En segundo lugar, desde que asuma el gobierno de izquierda este actuará para que se note que ha llegado por fin un gobierno que va a cambiar las cosas. Y se desatará el anhelo y las ganas de la gente de participar en los cambios. El gobierno hará todos los gestos y los hechos posibles para que se note que es de izquierda y que está llamando a participar a la mayor cantidad de gente posible en los cambios impostergables, que no vendrán sólo de arriba sino que se forjarán entre todos.

En tercer lugar, los planes de emergencia social y de creación de fuentes de trabajo. No me imagino una situación progresista que consista en que los responsables de los planes sociales y de reactivación laboral presenten planes y los encargados de la conducción económica, ceño fruncido, digan que no, que no hay plata, que dedicar dinero a la deuda social alteraría los famosos equilibrios macroeconómicos. Eso es impensable.

¿Y por qué es impensable? Por ese no es el pensamiento del Frente Amplio, ni de sus autoridades ni de los que elegiremos para el poder Legislativo: «Para nuestro Frente Amplio-Encuentro Progresista-Nueva Mayoría es un objetivo prioritario el poner la economía al servicio del ser humano, dejando atrás la concepción economicista que concibe a las personas como meros agentes económicos», ha dicho nuestro Congreso.

Es bien cierto que desde hoy mismo los «expertos imparciales», los «especialistas neutrales» y demás especímenes del engaño mediático se lanzarán sobre los candidatos del Frente Amplio para acosarlos con sus preguntas que más que interrogantes son sentencias. Firmes contra ellos: para el FA la economía, los equilibrios y todo lo demás estarán al servicio del ser humano, de la sociedad, del desarrollo pleno de persona humana.

Lo mismo en lo que tiene relación con la deuda: el Congreso «Héctor» fue claro al respeto: el pago de la deuda del sector público estará relacionado al cumplimiento de la deuda social y de las posibilidades del desarrollo económico del país. Esa será nuestra forma de «honrar la deuda».

Sin rehuir las obligaciones «no nos allanaremos ante las imposiciones de los organismos internacionales», no iremos de rodillas a renegociar la deuda. De rodilla ya se fue muchas veces y el resultado es que la carga es cada vez más pesada y los intereses cada vez más insoportables.

Y si a partir de la aplicación de estos criterios de defensa de los intereses de la nación, algún funcionario internacional queda contrariado, me permito sugerir que conjugue su desengaño en los duelos que se estarán celebrando en las grandes mansiones, donde tienen tantos colegas y amigos.
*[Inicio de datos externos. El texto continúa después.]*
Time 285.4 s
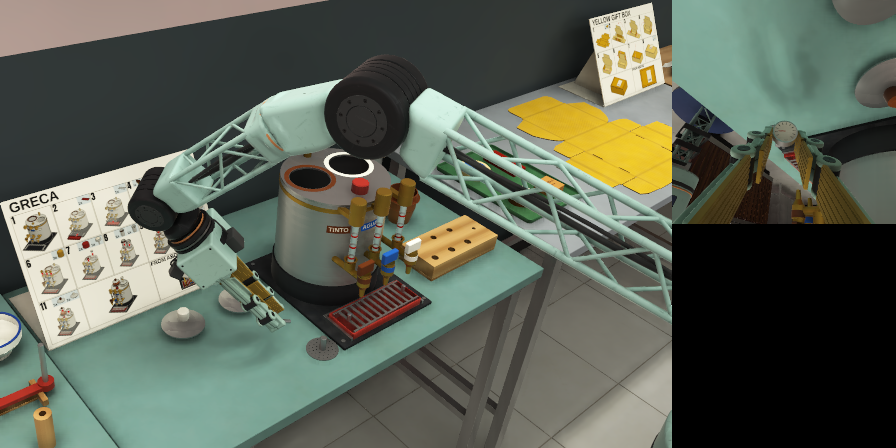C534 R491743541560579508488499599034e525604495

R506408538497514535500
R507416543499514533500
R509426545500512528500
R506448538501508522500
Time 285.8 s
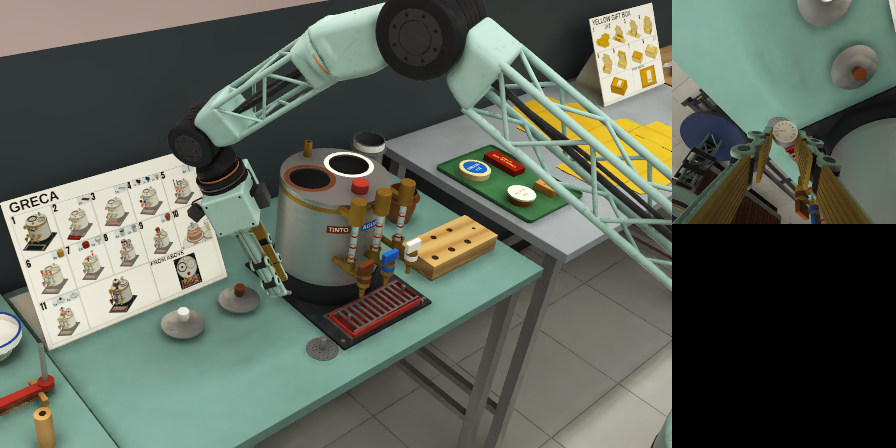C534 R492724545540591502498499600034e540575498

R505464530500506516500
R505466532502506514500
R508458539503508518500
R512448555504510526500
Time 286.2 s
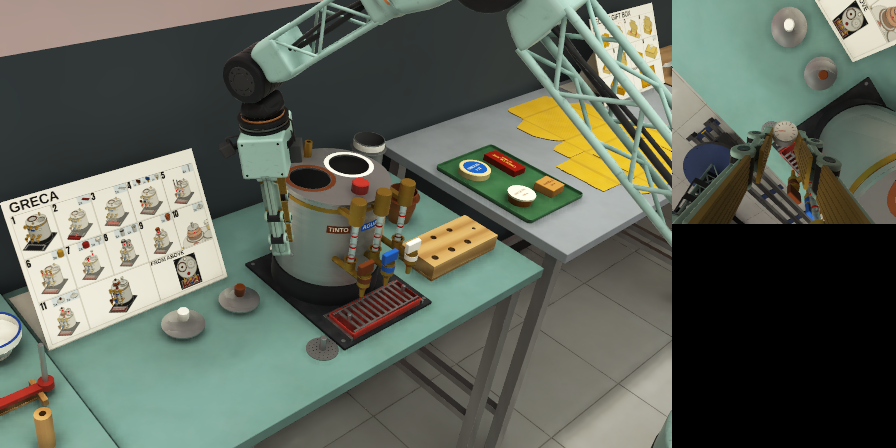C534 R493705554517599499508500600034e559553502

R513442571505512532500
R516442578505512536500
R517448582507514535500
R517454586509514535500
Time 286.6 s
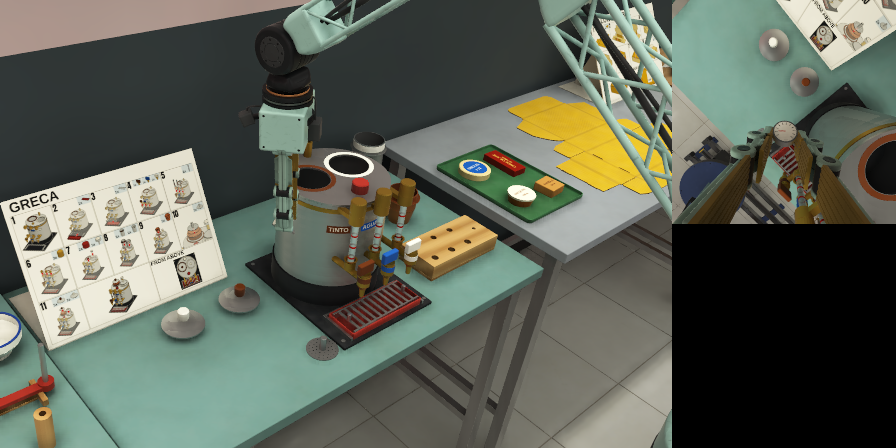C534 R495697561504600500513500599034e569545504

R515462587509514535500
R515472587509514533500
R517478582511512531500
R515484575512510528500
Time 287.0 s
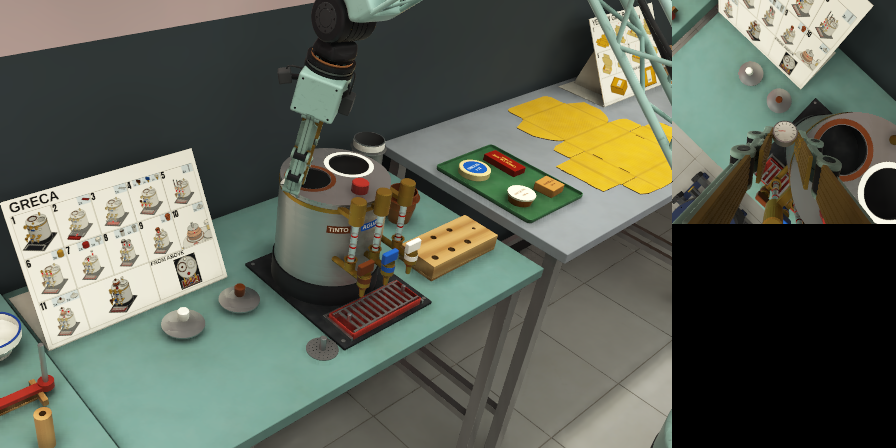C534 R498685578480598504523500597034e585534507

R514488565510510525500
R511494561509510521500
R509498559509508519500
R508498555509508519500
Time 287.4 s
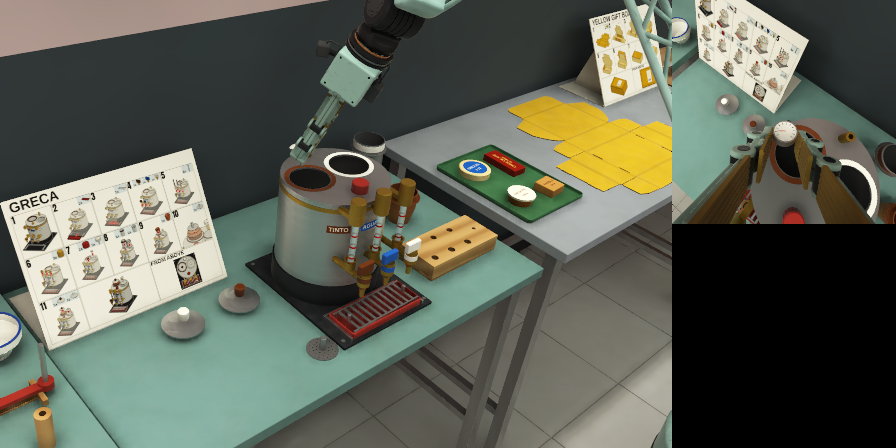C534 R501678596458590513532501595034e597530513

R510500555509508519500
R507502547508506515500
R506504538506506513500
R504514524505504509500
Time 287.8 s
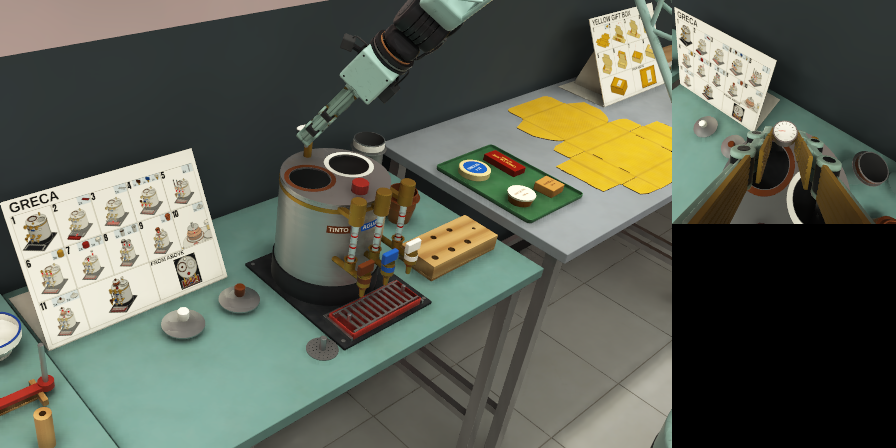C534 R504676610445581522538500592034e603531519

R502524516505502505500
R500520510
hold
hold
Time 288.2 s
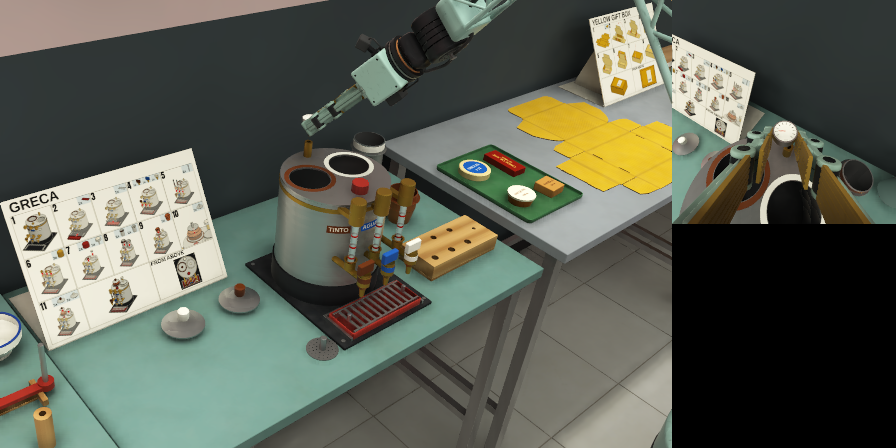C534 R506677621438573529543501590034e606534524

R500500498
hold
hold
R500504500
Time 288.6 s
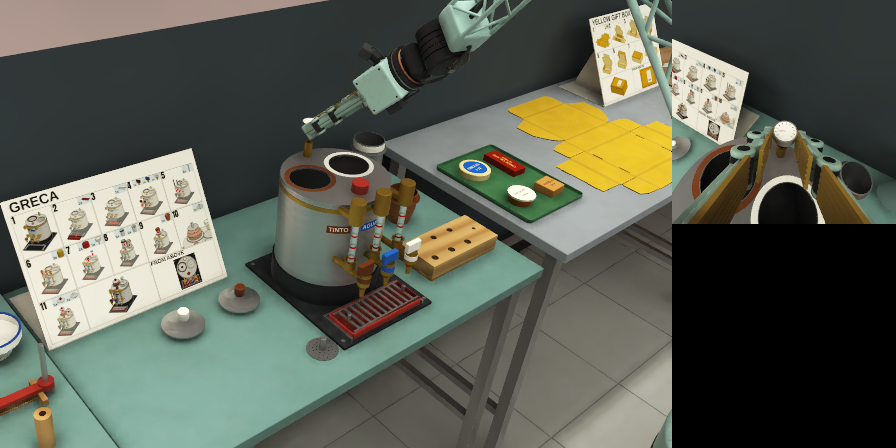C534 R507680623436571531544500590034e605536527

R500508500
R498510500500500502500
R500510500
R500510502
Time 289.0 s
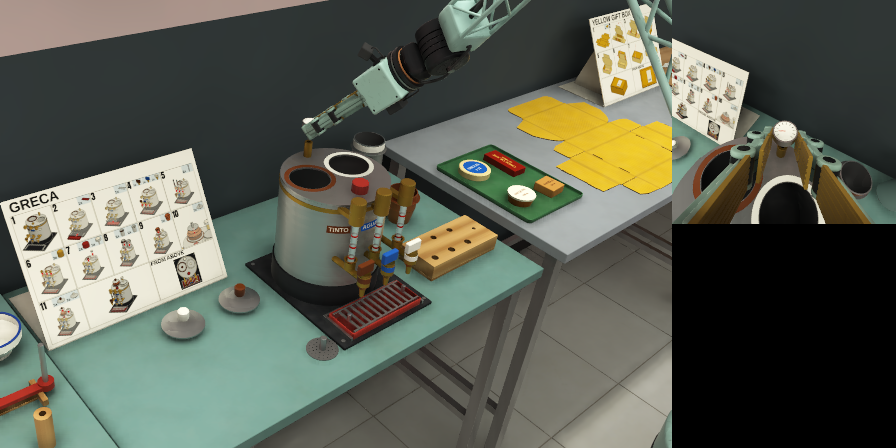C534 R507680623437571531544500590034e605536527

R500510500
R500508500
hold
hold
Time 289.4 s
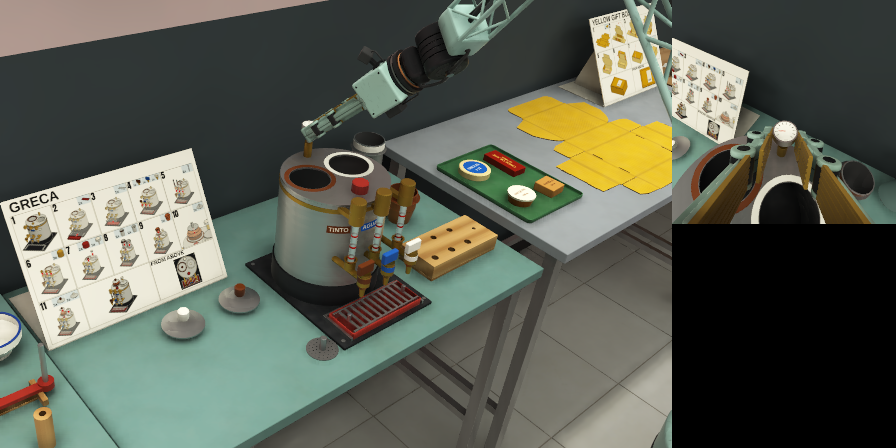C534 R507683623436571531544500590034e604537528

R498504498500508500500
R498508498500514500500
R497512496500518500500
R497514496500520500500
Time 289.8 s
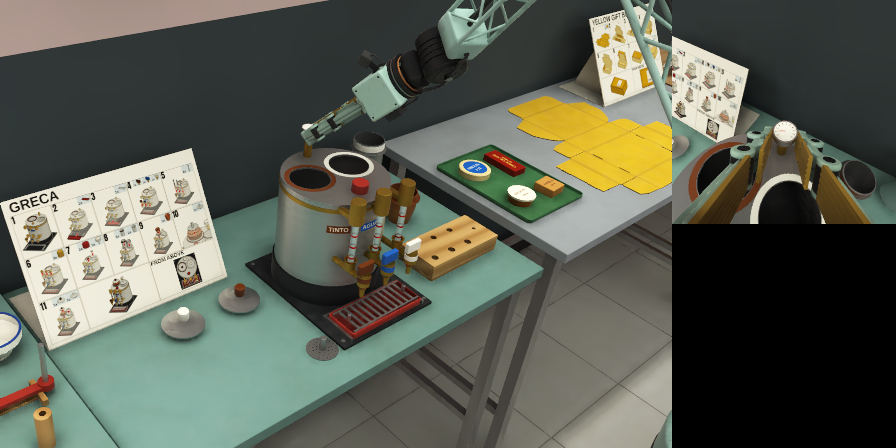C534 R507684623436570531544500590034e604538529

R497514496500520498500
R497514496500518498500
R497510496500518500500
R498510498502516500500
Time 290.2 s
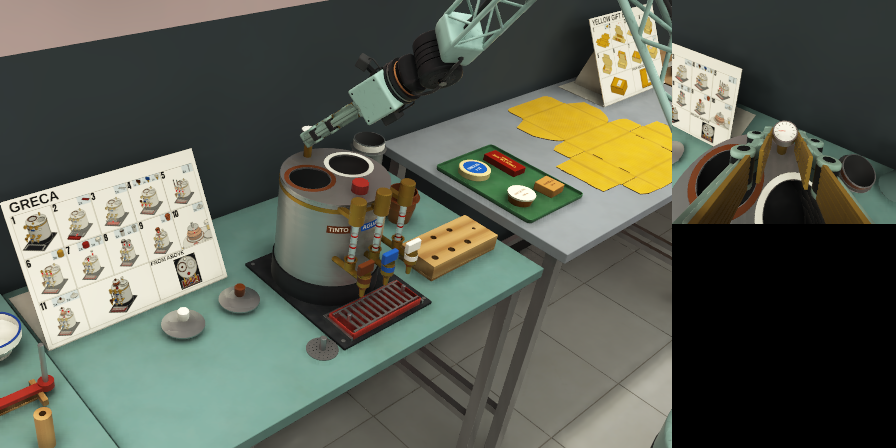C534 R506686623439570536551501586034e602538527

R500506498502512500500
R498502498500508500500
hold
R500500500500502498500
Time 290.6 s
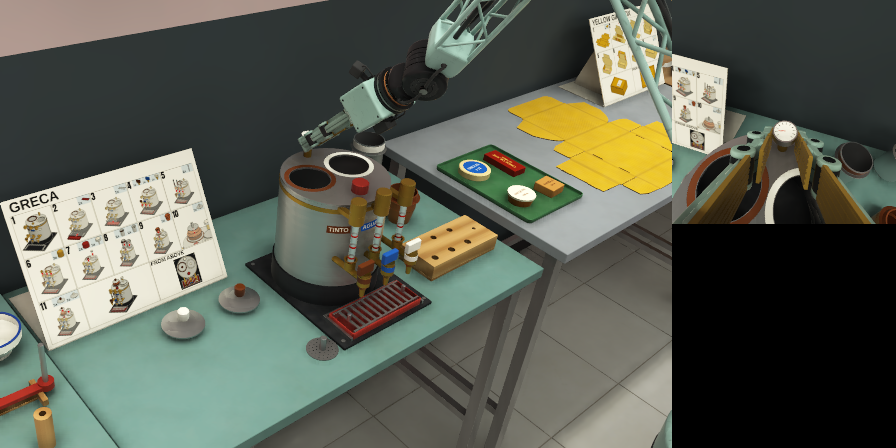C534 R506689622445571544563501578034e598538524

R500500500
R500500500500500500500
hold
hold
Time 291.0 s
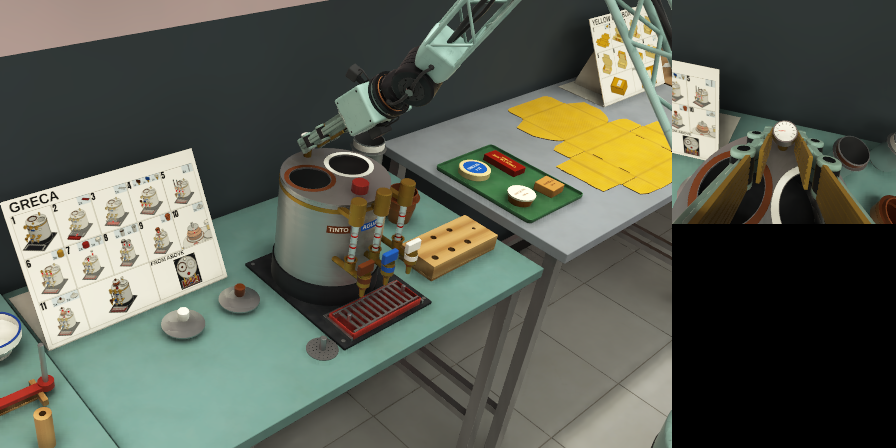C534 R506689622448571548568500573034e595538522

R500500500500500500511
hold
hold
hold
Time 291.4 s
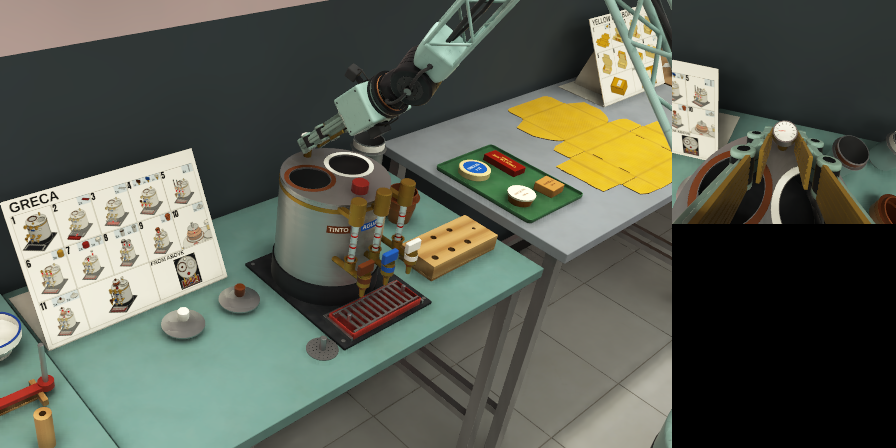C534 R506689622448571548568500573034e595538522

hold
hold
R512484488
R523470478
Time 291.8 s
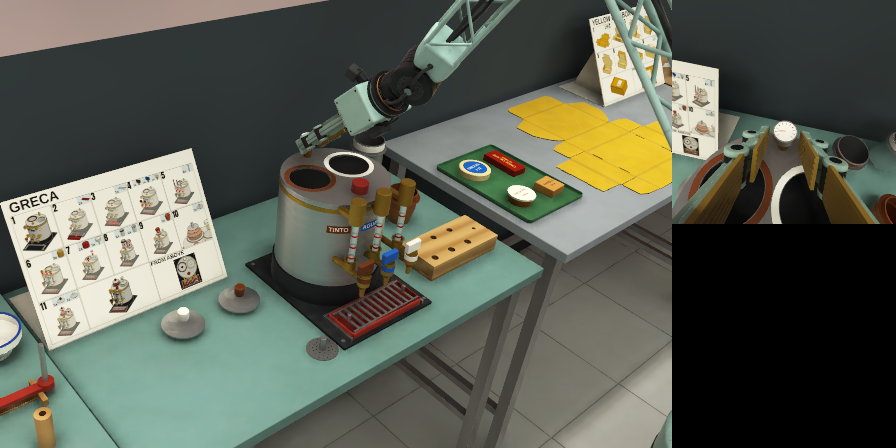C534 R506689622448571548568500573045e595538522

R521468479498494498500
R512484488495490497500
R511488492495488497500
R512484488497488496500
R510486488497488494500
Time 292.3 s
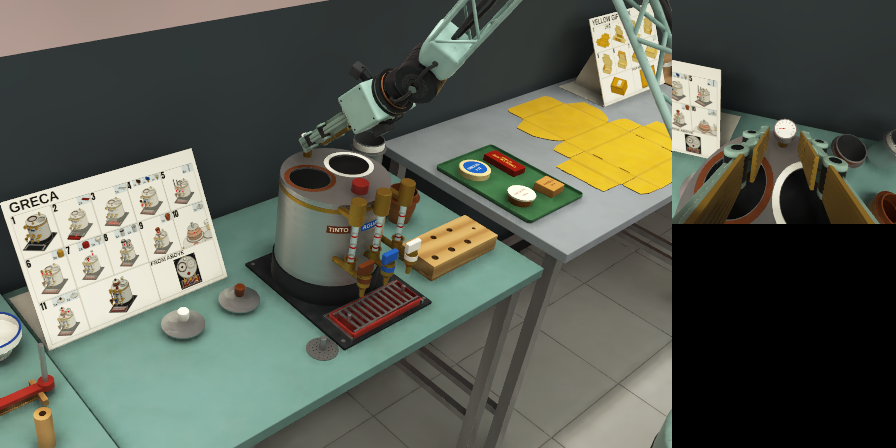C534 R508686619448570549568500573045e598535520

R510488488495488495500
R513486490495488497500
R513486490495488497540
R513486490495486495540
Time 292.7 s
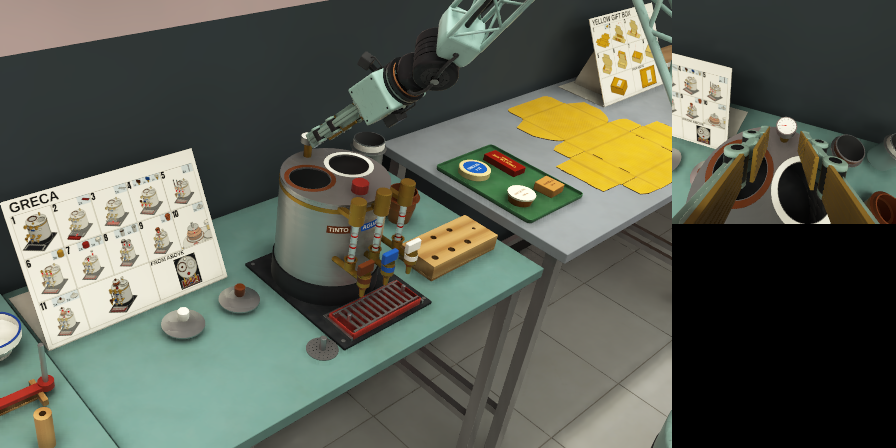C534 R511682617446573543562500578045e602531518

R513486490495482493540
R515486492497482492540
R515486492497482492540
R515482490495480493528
Cuando estas cosas pasen, muchos hombres y mujeres del pueblo que hoy no creen en «los políticos» empezarán a ver que no todos los partidos son iguales y que no todos los gobiernos engañan y esquilman y roban. Y más gente estará atenta y más gente querrá participar.

Hay algo que se va a terminar. Ese nuevo Presidente y esas nuevas mayorías parlamentarias van a querer terminarlo cuanto antes: «porque resulta intolerable para los uruguayos, el sufrimiento y la marginación de importantes sectores de la población, donde existe gente y en particular niños comiendo o durmiendo en los contenedores y tarros de basura, mientras la desnutrición y la mortalidad infantil crece y se hace muy evidente en las zonas rurales más pobres y en los alrededores de las grandes ciudades.

La lucha contra este flagelo, ha dicho el Congreso, es para nosotros una prioridad irrenunciable y un compromiso que requerirá de acciones enérgicas e inmediatas.»